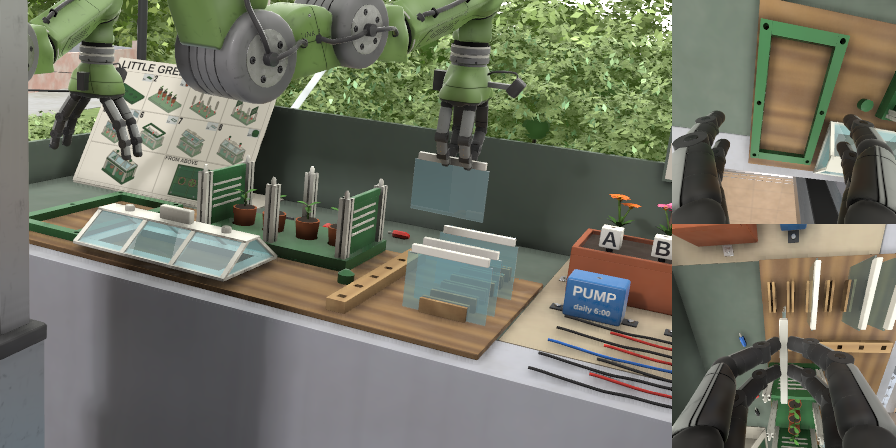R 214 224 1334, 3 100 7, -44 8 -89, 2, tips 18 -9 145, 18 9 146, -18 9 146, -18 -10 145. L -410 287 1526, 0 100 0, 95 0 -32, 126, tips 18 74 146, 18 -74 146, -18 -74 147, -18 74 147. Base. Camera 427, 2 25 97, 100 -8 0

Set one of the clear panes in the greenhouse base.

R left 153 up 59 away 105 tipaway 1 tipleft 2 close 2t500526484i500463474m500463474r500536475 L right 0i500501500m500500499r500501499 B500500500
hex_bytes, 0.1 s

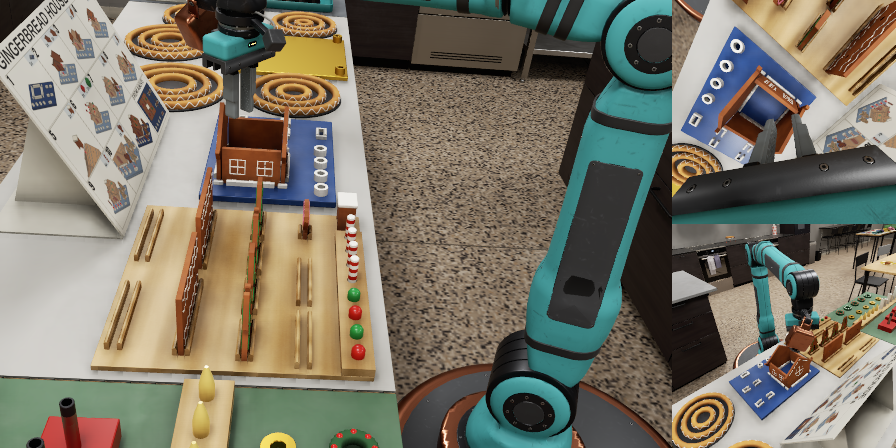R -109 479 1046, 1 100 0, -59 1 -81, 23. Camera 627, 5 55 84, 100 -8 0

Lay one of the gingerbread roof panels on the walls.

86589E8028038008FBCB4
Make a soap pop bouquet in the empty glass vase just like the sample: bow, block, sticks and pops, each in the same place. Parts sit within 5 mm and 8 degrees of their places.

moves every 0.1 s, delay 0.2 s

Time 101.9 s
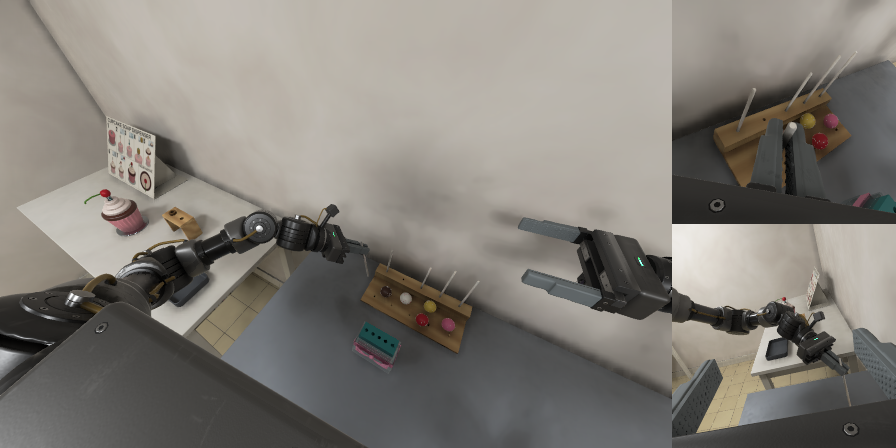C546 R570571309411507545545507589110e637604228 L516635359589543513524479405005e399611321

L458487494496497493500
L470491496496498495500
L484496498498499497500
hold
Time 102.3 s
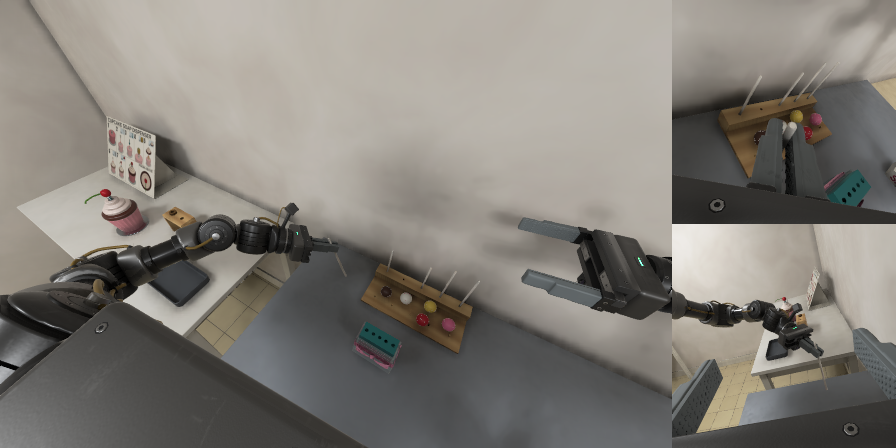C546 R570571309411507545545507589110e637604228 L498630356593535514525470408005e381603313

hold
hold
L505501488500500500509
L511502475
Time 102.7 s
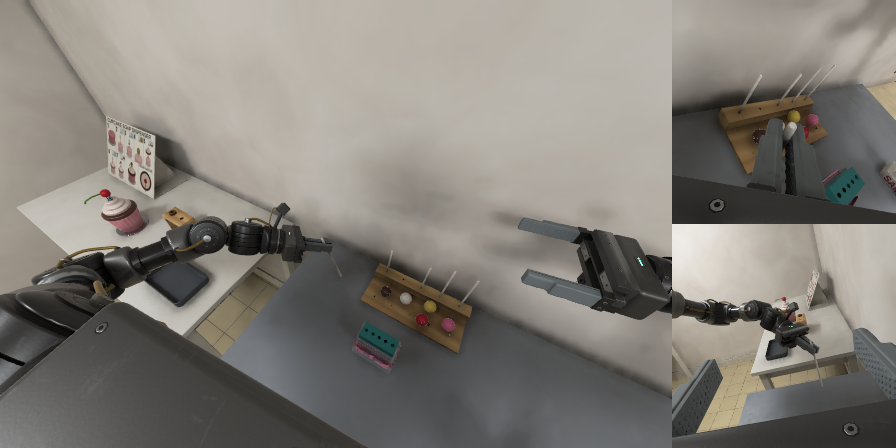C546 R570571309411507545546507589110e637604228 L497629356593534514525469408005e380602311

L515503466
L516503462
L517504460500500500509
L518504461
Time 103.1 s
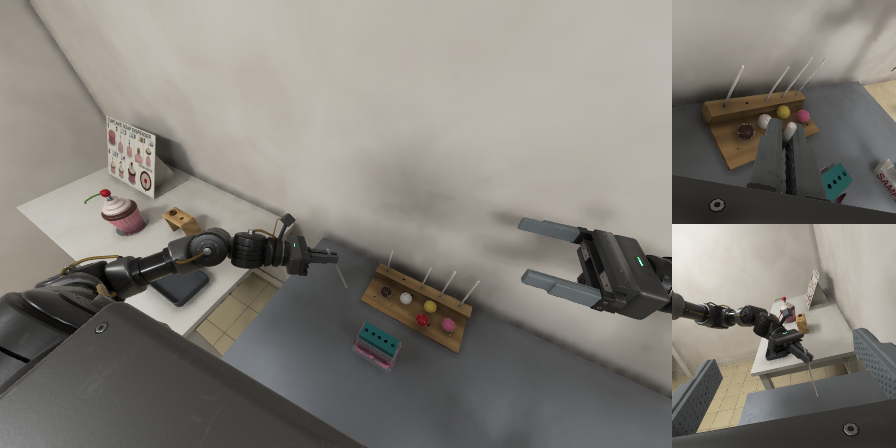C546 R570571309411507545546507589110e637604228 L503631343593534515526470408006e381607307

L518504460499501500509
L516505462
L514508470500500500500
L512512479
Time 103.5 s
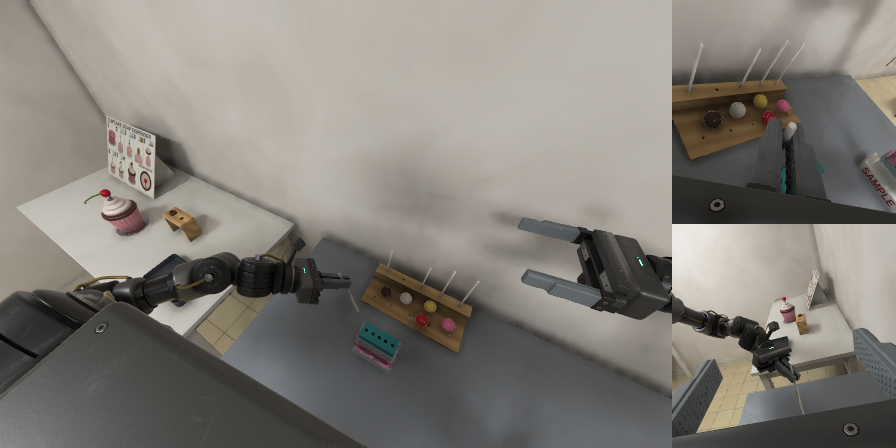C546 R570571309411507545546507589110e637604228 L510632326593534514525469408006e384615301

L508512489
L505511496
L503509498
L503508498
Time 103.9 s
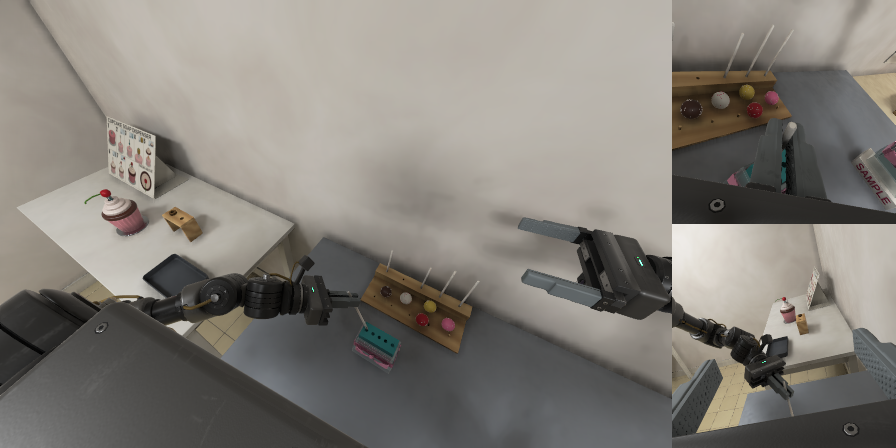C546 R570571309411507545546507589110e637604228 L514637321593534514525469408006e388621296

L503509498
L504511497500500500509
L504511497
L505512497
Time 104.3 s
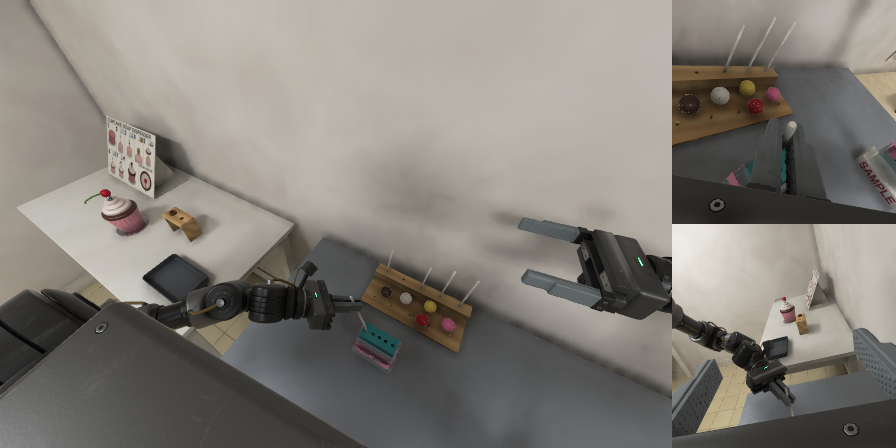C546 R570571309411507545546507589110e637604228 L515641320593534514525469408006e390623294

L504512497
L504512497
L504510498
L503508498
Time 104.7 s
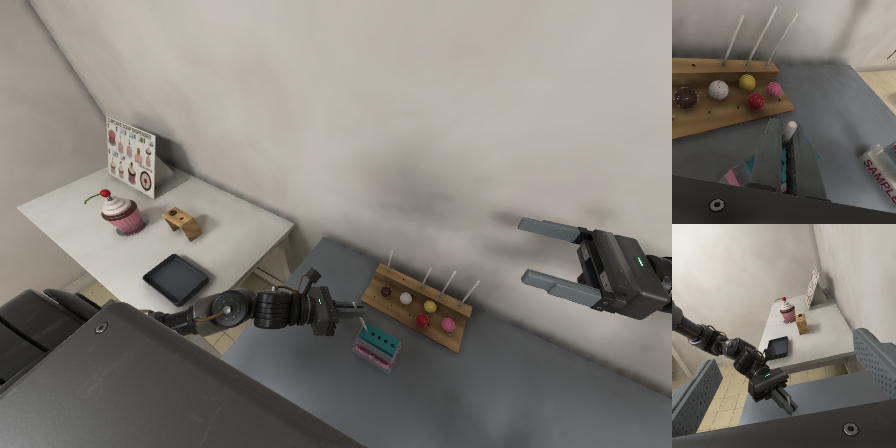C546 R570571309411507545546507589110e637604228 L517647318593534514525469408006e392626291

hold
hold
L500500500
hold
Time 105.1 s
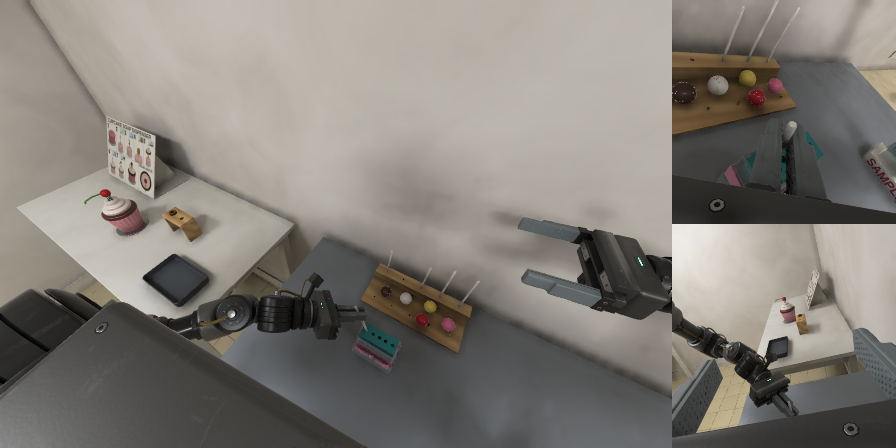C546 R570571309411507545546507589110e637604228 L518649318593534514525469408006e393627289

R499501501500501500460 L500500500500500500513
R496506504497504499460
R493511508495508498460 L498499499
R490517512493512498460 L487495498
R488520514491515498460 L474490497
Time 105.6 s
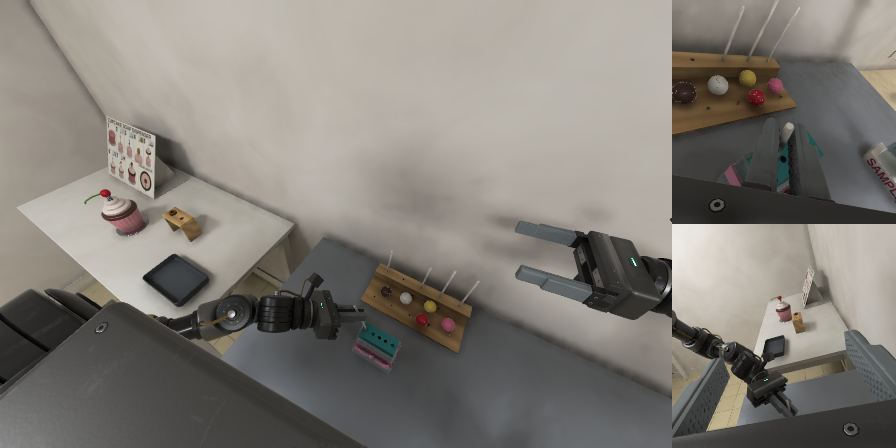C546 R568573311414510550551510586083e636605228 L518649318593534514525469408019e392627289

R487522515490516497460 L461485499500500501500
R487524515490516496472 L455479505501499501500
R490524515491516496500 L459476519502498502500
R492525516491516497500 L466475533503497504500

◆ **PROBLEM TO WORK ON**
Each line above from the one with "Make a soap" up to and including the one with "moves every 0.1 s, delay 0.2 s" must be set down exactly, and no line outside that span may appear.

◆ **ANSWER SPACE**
Make a soap pop bouquet in the empty glass vase just like the sample: bow, block, sticks and pops, each in the same place. Parts sit within 5 mm and 8 degrees of their places.

moves every 0.1 s, delay 0.2 s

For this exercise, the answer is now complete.